Я отвлекся от мыслей, потому что зазвонил телефон. Соцопрос. Повесив трубку, я вспомнил, что собирался позвонить Кате. Я вспомнил нашу с ней короткую встречу и ее ласковое приветствие, и мне снова захотелось ей позвонить. Причем мне стало казаться, что она ждет моего звонка. Я прошел в комнату и стал рыться в ящиках стола. Когда я только устроился в редакцию, мне дали лист с номерами всех сотрудников, с которыми мне может понадобиться связаться по работе. Я надеялся, что номер Кати окажется среди перечисленных. Однако вожделенная бумазея не желала находиться среди скопленного за годы хлама. Я нашел гору каких-то давно утративших срок годности проспектов, кипу выдранных из газет и журналов статей, засохшие ручки и килограммы пыли. Ящики были забиты битком, и найти в них что-то нужное не представлялось возможным. Я чертыхался и чихал с удивительной закономерностью – на два проклятия один чих. Кот, напуганный моими нецензурными воплями, притопал из кухни и уселся на диване, вытаращив глаза.
– Ты б еще попкорн притащил, наблюдатель, – упрекнул я кота, но тот и усом не повел.
Я сходил в кухню и приволок оттуда огромный мусорный пакет. Все равно этот хлам придется разобрать, если я хочу найти список. Усевшись на полу, я начал перебирать содержимое ящиков стола. Среди выгребаемых бумажек иногда попадались интересные: содержащие в себе мои мысли, записанные в минуты неких прозрений и благополучно забытые сразу, как только попали в один из трех ящиков. Я записывал таким образом свои наблюдения, впечатления или просто мнения о прочитанных книгах и статьях затем, чтобы когда-нибудь воспользоваться ими и написать что-то большое или использовать их в своих статьях.

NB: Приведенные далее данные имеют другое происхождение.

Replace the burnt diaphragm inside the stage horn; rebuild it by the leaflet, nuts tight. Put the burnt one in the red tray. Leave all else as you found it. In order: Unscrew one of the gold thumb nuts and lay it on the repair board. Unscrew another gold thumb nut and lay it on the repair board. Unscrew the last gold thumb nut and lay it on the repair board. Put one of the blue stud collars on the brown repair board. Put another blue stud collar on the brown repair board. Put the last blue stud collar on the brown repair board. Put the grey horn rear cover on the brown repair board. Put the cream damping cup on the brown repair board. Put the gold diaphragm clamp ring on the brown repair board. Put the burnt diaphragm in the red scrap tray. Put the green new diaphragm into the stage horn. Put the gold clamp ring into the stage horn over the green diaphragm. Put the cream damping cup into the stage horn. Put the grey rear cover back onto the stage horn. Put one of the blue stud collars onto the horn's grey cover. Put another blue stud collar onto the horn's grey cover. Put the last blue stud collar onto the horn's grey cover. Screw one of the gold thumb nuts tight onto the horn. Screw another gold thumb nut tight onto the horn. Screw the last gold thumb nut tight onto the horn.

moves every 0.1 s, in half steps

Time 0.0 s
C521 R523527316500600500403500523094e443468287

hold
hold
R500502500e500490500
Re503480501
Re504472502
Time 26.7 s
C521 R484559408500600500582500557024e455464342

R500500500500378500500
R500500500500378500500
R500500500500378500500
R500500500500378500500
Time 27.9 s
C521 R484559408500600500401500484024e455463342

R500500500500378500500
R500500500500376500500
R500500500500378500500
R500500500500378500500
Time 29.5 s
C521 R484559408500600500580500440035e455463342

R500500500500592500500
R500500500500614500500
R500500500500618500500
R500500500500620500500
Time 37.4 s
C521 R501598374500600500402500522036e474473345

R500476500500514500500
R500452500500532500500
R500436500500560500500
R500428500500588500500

Но со статьями не получилось, потому что в мои прямые обязанности входило создавать тексты, содержащие только факты из культурной жизни культурной прослойки нашего высококультурного общества, которую мне доверяли освещать. Скучно и пресно, одним словом. Но заметки я писать не перестал и продолжал складировать их в ящики. Все найденные записи я уложил в отдельную стопку с твердым намерением перечитать их и переписать в одну тетрадь.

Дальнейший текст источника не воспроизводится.